Un gato negro

El gato se estiraba. Negro y esbelto, se hacía largo, largo. Tenía dos patas sobre el marco de la ventana. La cola tiesa. Con las otras patas se impulsaba hacia delante y se volvía largo y finito como una yarará. No parecía mover un músculo, ni una fibra. Sólo los bigotes se le acomodaban como girasoles apuntando al centro del deseo. Muy lentamente, el gato negro se estiraba.

La abuela se retorcía en la cama. Soñaba con el abuelo monte adentro, al galope. Soñaba con la negrita en la escuela. Soñaba con la nuca rapada del negrito lejos, en la colimba.
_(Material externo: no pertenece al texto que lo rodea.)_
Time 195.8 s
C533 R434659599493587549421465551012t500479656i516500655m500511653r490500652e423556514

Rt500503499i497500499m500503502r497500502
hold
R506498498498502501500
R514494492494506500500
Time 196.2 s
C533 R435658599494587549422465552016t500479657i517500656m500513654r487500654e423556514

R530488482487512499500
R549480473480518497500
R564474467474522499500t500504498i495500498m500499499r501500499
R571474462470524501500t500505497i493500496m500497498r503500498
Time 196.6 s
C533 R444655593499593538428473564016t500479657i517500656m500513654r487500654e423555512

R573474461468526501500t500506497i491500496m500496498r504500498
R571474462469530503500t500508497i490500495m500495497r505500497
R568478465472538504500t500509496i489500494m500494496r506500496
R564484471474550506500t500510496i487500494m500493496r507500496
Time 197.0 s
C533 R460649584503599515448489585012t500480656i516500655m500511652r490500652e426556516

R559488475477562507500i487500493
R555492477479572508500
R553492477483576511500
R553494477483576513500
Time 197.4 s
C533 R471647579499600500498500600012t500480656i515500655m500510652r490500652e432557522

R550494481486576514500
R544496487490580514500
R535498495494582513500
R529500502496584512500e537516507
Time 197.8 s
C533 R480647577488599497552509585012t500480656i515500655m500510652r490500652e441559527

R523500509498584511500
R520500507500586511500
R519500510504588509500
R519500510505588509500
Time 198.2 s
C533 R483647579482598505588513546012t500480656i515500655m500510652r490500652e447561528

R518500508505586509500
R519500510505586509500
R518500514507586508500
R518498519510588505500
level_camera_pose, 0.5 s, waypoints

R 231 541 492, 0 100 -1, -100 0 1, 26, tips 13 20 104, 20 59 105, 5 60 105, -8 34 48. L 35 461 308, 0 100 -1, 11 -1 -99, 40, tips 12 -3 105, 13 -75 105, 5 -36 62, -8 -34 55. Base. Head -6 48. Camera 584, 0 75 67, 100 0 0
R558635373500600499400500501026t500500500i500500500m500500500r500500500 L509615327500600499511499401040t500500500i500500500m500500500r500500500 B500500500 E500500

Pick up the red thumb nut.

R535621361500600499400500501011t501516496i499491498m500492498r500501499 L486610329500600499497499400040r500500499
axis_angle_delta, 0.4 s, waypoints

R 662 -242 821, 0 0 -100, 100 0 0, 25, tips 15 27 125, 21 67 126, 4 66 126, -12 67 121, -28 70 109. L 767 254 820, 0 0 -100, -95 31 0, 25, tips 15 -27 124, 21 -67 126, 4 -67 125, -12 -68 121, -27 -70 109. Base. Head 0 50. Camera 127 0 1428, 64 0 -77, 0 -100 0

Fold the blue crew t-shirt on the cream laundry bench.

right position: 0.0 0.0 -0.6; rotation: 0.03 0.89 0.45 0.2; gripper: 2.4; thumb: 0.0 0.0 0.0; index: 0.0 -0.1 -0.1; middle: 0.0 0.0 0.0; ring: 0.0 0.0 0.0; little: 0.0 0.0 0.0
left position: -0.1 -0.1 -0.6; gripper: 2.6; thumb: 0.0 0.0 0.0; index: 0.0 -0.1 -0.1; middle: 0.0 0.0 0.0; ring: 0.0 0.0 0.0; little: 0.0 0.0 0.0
Soñaba mientras los hijos se le perdían y nadie venía a almorzar.

La fuente de ñoquis con salsa humeaba en la mesa de la cocina. Soñaba la abuela con la mesa servida, los ñoquis en el centro y los bigotes cada vez más cerca. Dormía intranquila. Soñaba que, en la cocina, un gato negro y esbelto se estiraba y alcanzaba la fuente de ñoquis. Casi, casi.

-¡Los ñoquis!- se despertó, sobresaltada. A los gritos espantó al gato negro que ya estaba a dos centímetros de estampar un lengüetazo en la salsa tibia. Lo miró saltar la ventana y correr hacia el monte hasta que se le perdió de vista. Por el otro costado, la figura del abuelo con sombrero, a caballo, se recortaba en la huella del camino.

A la hora del almuerzo, con redoblantes militares sonaba en la radio el Comunicado Nº19.